I started to shift in my seat. My legs were falling asleep, so I knew that if I made a break for it, I wouldn’t make it far. But I was thinking about it, because Betty hadn’t stopped talking.
Sure, she stays over at his place on weekends, but he’s promised me they don’t sleep together. I rolled my eyes. It didn’t take long for this fifty-something motherly-type to start looking like my twenty-something girlfriend who’s always explaining away her slimy boyfriends extra-curricular activities. Needless to say, I was ready to go. And finally, after hearing about her ten thousand dollar wedding ring, the one he’d asked her to wear again, and the way he makes her feel, just, so special, I found myself at the cashier’s desk, vibrating, as I wrestled the fight and flight response that had been building for the last forty-five minutes. I paid, gave Merinder an exorbitant tip—somehow, I felt guilty that she had to sit through that as well—and skipped out the door.
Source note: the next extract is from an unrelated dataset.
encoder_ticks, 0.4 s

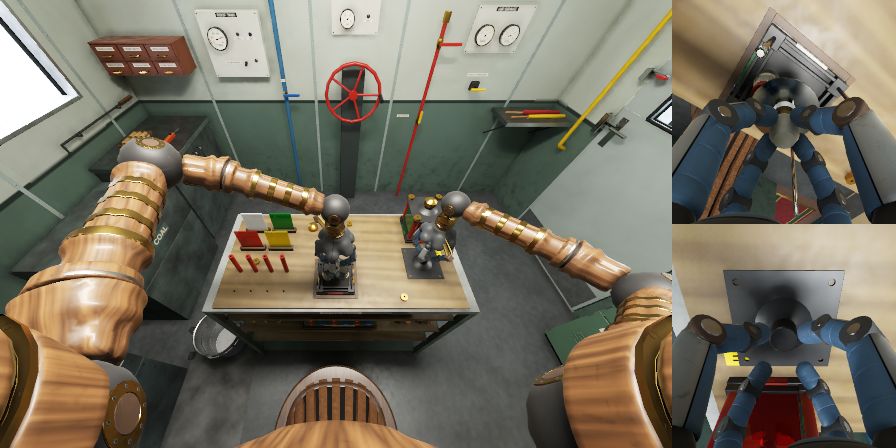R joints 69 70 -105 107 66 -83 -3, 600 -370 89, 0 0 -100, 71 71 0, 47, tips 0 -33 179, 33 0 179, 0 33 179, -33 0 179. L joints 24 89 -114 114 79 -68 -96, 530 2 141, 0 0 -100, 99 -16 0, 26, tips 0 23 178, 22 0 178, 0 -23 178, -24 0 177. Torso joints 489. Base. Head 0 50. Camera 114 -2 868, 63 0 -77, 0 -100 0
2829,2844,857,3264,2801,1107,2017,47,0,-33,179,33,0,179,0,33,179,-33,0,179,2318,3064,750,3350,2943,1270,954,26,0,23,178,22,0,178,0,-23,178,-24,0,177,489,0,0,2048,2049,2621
As I turned the corner out of the parking lot, I caught a glimpse of my fingers. I screeched to a halt. There it was, the dirt that had been there an hour ago, a day ago, all week. And my cuticles shone with poorly applied clear polish. And my thumb and pinky were filed square, while the rest were curved. I frowned and planned to stop at a drug-store for a new file and some nail polish remover. Needless to say, I got more than I paid for, and paid far too much.